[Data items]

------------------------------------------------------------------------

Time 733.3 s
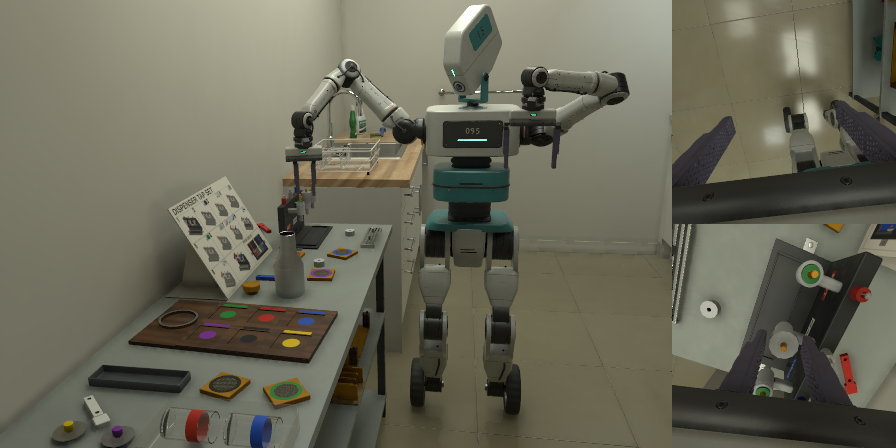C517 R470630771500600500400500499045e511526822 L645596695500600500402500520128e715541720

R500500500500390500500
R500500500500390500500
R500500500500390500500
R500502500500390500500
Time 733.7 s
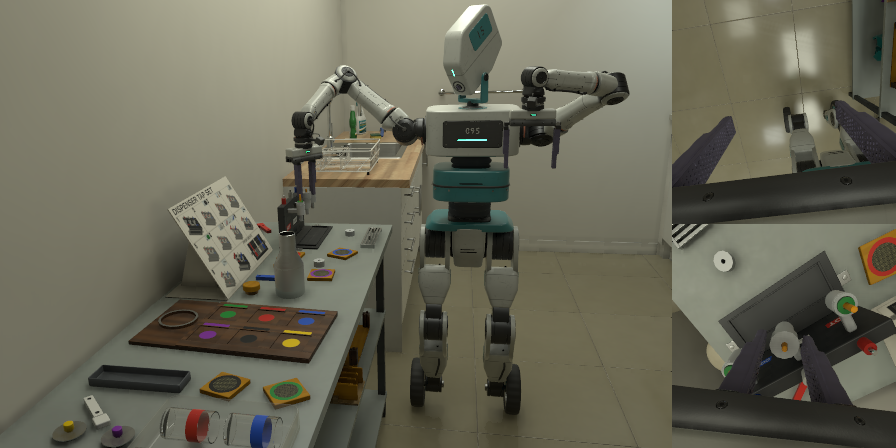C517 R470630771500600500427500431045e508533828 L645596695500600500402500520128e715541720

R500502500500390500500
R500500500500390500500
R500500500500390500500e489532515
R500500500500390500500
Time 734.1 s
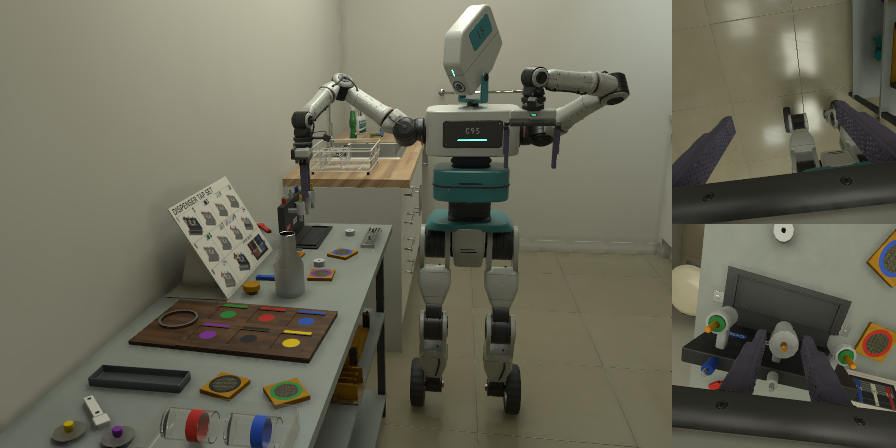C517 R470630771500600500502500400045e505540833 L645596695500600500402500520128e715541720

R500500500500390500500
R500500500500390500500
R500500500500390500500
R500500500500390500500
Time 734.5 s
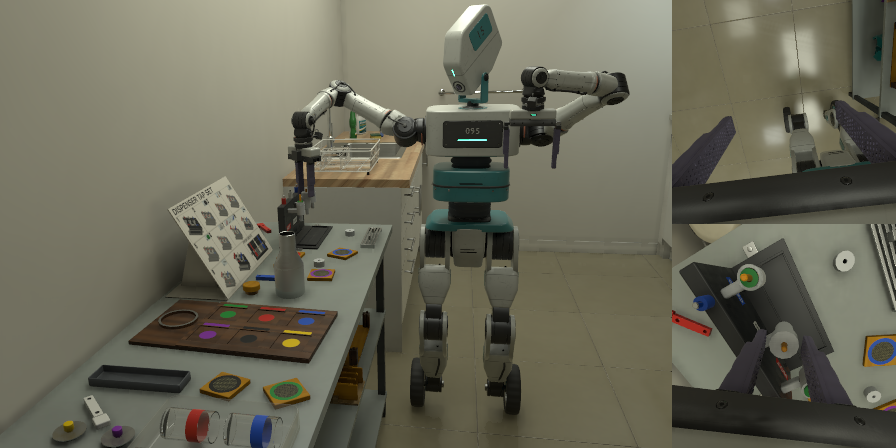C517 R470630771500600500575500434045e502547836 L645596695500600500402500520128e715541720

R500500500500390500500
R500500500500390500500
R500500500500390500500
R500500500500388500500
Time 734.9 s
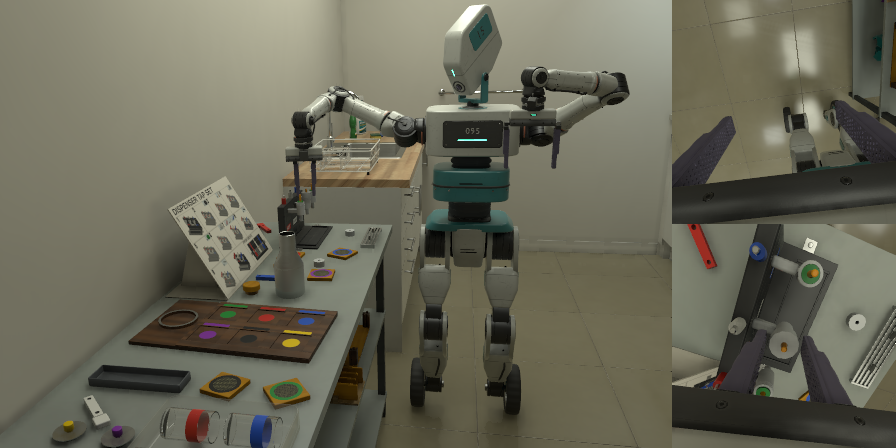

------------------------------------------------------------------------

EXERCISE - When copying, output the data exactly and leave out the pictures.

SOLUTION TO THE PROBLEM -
Time 733.3 s
C517 R470630771500600500400500499045e511526822 L645596695500600500402500520128e715541720

R500500500500390500500
R500500500500390500500
R500500500500390500500
R500502500500390500500
Time 733.7 s
C517 R470630771500600500427500431045e508533828 L645596695500600500402500520128e715541720

R500502500500390500500
R500500500500390500500
R500500500500390500500e489532515
R500500500500390500500
Time 734.1 s
C517 R470630771500600500502500400045e505540833 L645596695500600500402500520128e715541720

R500500500500390500500
R500500500500390500500
R500500500500390500500
R500500500500390500500
Time 734.5 s
C517 R470630771500600500575500434045e502547836 L645596695500600500402500520128e715541720

R500500500500390500500
R500500500500390500500
R500500500500390500500
R500500500500388500500
Time 734.9 s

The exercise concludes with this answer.